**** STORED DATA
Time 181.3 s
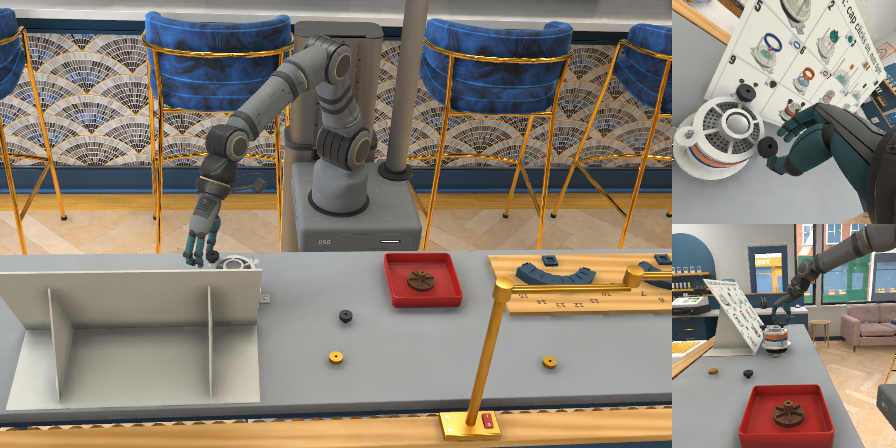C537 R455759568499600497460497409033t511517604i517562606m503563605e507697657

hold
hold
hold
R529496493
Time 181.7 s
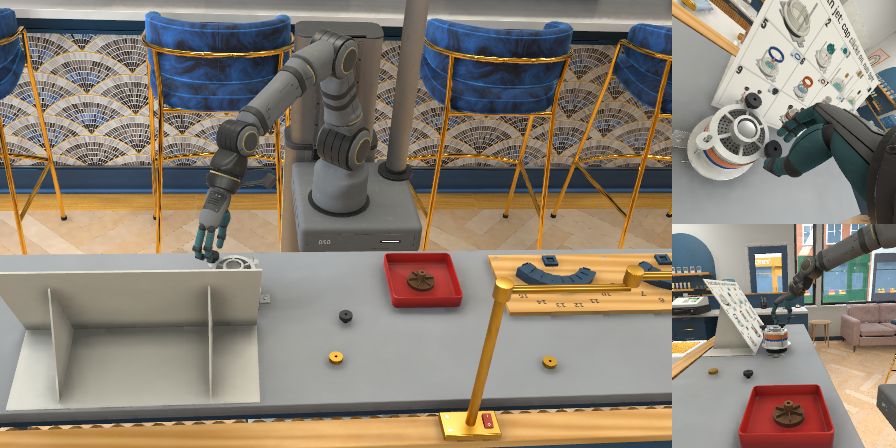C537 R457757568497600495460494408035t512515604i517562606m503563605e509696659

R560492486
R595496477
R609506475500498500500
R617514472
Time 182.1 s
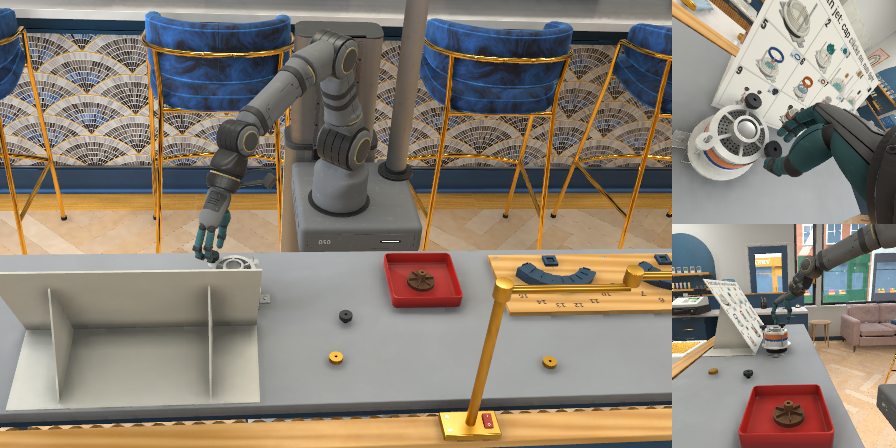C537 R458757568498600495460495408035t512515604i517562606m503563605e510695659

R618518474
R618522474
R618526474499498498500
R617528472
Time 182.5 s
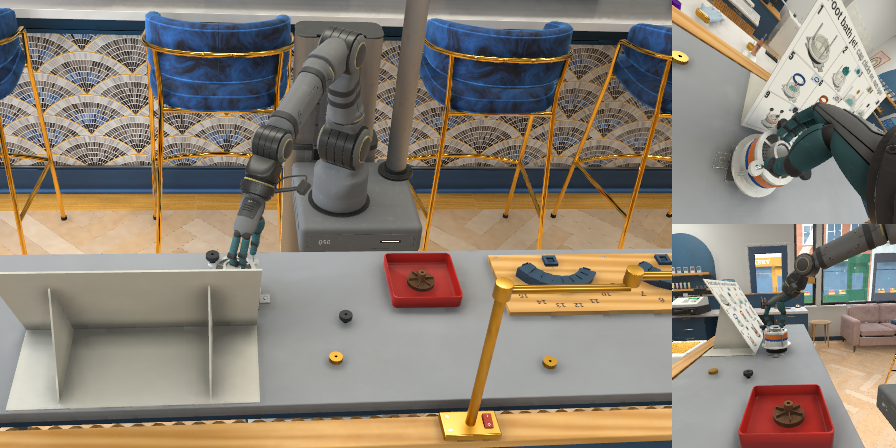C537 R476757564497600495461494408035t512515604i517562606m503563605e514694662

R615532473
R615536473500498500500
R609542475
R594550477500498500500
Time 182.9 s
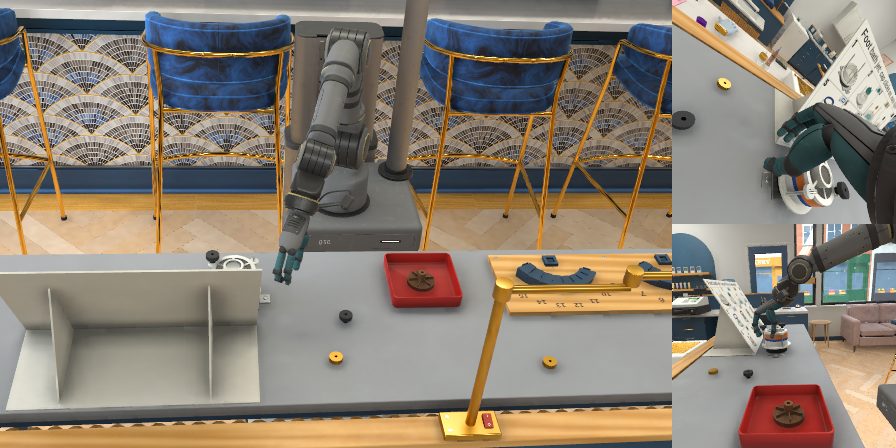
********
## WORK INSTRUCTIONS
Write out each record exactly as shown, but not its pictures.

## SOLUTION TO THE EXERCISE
Time 181.3 s
C537 R455759568499600497460497409033t511517604i517562606m503563605e507697657

hold
hold
hold
R529496493
Time 181.7 s
C537 R457757568497600495460494408035t512515604i517562606m503563605e509696659

R560492486
R595496477
R609506475500498500500
R617514472
Time 182.1 s
C537 R458757568498600495460495408035t512515604i517562606m503563605e510695659

R618518474
R618522474
R618526474499498498500
R617528472
Time 182.5 s
C537 R476757564497600495461494408035t512515604i517562606m503563605e514694662

R615532473
R615536473500498500500
R609542475
R594550477500498500500
Time 182.9 s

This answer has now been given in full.